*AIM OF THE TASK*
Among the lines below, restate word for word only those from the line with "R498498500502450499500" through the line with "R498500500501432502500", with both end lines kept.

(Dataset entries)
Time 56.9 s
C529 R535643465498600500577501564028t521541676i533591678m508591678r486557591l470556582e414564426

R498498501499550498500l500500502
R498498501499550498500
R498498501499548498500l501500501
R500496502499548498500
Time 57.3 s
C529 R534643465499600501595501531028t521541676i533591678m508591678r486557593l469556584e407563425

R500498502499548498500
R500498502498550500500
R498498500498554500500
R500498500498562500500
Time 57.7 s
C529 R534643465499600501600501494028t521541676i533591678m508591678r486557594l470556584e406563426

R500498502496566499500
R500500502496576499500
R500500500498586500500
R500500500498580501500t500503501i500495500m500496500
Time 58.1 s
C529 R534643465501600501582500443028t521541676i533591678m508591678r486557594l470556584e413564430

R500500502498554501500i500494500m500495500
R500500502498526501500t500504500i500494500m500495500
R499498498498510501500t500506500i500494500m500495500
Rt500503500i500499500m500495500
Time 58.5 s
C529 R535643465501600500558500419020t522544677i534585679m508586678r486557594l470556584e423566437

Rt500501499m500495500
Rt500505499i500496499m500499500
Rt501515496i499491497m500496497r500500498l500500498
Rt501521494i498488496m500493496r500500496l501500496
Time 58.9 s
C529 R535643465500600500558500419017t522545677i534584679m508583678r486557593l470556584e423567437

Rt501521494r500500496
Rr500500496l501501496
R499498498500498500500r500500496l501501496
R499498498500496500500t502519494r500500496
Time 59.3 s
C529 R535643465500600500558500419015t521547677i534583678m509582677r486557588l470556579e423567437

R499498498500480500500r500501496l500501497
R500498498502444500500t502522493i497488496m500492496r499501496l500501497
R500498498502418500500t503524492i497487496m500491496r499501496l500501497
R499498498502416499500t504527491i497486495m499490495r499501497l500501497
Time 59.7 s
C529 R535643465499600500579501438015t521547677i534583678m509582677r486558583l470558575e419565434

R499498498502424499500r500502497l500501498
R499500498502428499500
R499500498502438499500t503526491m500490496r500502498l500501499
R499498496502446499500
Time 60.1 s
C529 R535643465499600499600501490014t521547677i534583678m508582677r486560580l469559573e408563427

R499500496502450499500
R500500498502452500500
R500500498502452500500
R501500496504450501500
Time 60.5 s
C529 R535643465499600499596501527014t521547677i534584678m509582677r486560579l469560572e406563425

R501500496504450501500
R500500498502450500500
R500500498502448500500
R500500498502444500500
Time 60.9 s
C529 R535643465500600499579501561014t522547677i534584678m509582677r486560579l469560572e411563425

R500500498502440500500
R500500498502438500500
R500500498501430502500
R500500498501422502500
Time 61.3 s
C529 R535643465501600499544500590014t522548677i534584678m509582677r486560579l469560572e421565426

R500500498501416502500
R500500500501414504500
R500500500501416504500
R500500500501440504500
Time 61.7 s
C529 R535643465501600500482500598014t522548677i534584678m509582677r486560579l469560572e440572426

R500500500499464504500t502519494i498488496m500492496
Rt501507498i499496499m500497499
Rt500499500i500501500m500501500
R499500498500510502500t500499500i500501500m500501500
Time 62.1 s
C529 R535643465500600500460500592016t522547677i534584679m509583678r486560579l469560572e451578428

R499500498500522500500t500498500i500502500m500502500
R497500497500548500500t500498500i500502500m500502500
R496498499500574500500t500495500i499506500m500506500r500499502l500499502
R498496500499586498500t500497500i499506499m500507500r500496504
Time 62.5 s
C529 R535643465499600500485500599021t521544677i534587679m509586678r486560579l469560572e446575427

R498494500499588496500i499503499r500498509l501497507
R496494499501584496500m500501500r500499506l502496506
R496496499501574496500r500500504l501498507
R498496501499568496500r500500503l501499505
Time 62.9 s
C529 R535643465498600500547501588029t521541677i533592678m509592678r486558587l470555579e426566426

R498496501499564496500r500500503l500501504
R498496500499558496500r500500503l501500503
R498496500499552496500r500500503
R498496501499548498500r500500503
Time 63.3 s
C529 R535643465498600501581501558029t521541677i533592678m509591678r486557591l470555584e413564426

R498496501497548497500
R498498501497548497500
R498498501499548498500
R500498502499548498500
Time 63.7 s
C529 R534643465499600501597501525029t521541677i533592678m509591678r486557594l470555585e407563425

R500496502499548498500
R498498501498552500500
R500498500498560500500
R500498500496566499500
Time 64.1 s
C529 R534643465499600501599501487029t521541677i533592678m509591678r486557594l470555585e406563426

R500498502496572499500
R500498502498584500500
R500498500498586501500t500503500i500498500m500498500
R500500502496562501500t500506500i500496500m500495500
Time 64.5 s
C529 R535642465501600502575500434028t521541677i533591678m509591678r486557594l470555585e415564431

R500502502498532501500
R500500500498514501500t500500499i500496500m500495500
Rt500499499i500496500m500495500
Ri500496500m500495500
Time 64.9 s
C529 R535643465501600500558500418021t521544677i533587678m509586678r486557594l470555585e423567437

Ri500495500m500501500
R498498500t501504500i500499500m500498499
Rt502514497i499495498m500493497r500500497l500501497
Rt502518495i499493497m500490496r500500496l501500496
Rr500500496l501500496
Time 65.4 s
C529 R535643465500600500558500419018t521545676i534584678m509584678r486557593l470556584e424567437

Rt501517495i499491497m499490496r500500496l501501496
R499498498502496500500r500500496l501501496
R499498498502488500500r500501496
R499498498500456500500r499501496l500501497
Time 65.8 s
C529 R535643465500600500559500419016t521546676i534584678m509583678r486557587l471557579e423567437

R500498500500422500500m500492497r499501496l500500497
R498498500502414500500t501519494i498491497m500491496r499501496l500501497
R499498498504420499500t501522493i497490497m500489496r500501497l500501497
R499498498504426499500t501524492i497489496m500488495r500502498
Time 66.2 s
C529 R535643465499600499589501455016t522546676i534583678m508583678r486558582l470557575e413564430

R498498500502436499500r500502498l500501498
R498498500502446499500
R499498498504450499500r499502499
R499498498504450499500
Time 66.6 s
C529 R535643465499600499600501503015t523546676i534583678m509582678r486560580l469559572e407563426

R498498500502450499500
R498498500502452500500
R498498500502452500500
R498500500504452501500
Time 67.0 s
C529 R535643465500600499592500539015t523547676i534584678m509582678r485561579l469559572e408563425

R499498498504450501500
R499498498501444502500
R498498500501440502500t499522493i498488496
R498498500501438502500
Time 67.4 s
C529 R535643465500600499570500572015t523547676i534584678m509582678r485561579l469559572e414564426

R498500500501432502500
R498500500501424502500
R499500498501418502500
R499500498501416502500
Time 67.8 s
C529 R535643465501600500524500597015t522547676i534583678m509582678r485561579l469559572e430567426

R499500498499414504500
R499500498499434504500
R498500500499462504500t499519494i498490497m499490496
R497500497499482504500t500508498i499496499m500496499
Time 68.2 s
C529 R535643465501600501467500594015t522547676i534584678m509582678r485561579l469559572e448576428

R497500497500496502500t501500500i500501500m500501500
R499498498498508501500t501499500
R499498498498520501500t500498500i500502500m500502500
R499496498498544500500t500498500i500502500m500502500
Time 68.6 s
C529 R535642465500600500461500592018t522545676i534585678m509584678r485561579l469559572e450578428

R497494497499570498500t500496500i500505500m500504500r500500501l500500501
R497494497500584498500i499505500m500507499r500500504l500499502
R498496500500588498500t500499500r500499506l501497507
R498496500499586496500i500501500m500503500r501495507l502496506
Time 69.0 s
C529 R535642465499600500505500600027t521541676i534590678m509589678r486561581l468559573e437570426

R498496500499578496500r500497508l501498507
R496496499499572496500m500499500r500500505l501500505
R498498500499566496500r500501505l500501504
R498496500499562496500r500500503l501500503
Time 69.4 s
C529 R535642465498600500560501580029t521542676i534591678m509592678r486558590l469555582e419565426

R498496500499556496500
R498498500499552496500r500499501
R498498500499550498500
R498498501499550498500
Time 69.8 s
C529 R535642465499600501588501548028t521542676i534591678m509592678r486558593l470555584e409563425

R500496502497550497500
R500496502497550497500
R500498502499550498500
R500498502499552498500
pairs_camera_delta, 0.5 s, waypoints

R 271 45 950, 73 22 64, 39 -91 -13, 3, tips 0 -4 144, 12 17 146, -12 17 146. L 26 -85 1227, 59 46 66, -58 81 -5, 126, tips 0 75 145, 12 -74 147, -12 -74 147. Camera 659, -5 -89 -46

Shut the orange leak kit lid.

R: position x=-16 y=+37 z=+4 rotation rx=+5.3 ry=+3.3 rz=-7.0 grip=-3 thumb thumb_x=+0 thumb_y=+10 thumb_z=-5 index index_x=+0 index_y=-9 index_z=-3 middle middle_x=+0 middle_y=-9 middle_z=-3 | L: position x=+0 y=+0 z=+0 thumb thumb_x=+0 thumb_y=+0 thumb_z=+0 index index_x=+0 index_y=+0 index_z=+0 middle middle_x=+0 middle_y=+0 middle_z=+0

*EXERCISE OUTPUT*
R498498500502450499500
R498498500502452500500
R498498500502452500500
R498500500504452501500
Time 67.0 s
C529 R535643465500600499592500539015t523547676i534584678m509582678r485561579l469559572e408563425

R499498498504450501500
R499498498501444502500
R498498500501440502500t499522493i498488496
R498498500501438502500
Time 67.4 s
C529 R535643465500600499570500572015t523547676i534584678m509582678r485561579l469559572e414564426

R498500500501432502500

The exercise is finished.